Planning a trip, step 3: Pack Light and Go

The first thing to get right is what goes in your bag. Pack light. Then take out half of what you packed.

This is not advice to ignore. Every experienced traveler says it, and nearly every traveler ignores it the first time, and most of them never ignore it again. A bag you can carry onto a plane, store under your seat, and walk with for thirty minutes without stopping is worth more than a full wardrobe. You will find laundry facilities everywhere you go. You will not regret traveling light.

I travel with an Osprey daypack as my main bag. Everything I need for a three-week trip fits inside it. The camera takes up a third of the space and earns every inch.

At the destination

Arrive in the morning if you can. It gives you the rest of the day to get oriented before you have to sleep somewhere. The first afternoon is for walking, not for logistics.

Eat local food from the start. This is not a health recommendation, it is a practical one. Street food and market food in Asia and much of South America is fresher, cheaper, and more interesting than anything served in a hotel restaurant. The places with plastic chairs and handwritten menus are usually the ones worth going back to.

Get up early. The best light for photography is the hour after sunrise, and the same hour produces the best version of most cities: the markets are active, the traffic has not yet started, and the streets belong to the people who actually live there. Sleeping in is a reliable way to see a city at its worst.

Staying flexible

Do not fill every day.

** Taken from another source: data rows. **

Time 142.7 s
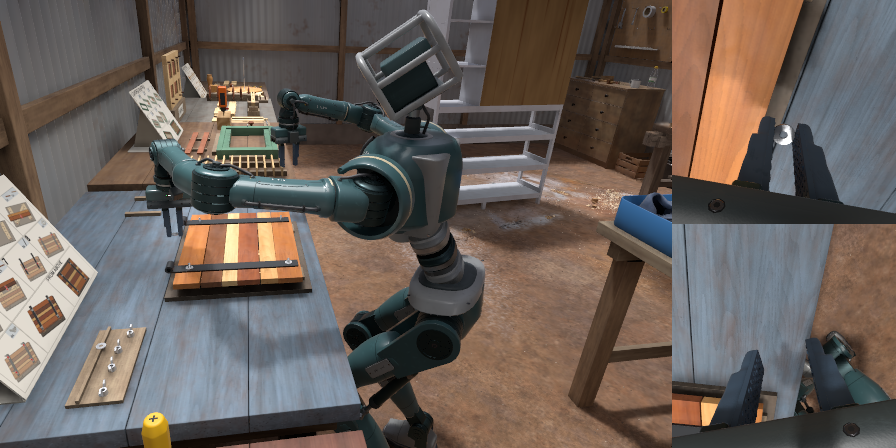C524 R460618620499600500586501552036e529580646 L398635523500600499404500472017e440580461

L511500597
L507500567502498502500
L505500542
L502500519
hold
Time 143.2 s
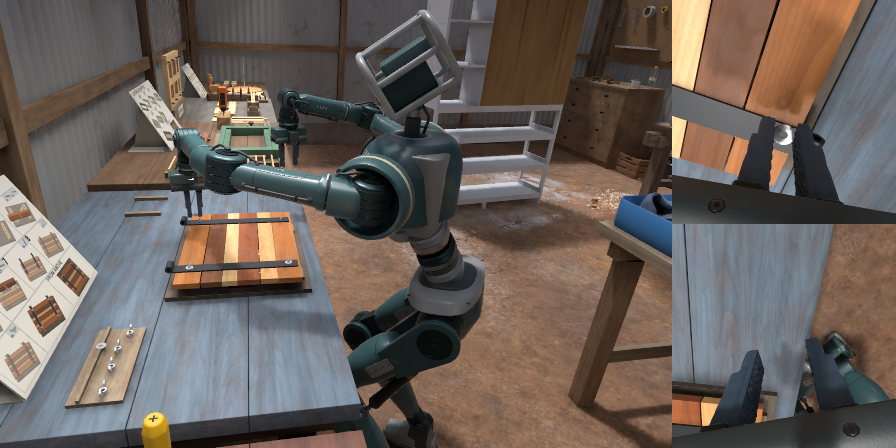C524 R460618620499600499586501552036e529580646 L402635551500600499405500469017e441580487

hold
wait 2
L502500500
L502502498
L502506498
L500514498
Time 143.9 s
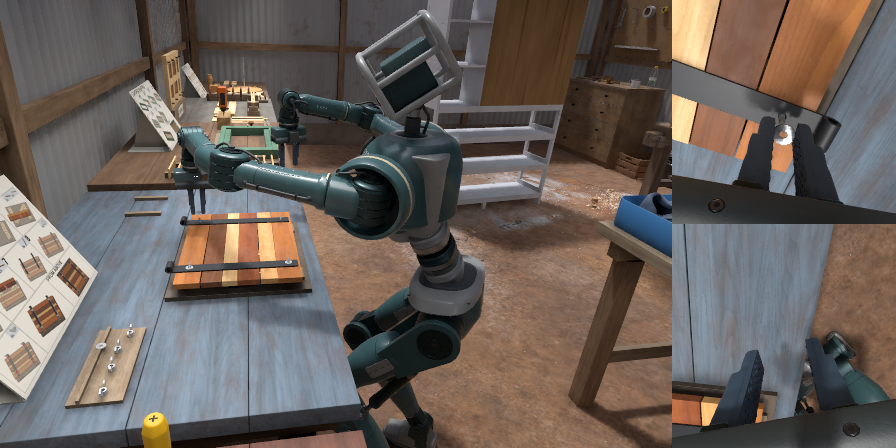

Build in time to slow down, to sit somewhere and watch what happens, to follow an unexpected thread. A trip with every hour accounted for is a different kind of exhausting, and you will miss the things that were not in the plan.

Keep a rough note of what you spent each day. Not a full accounting, just a running number. It tells you when the trip is going off-budget before the problem gets large.

Finally: do not wait until everything is perfect before you go. The bag will never be packed quite right, the flights will never be quite timed correctly, and the weather will not fully cooperate. None of that matters. The trip starts when you decide to take it.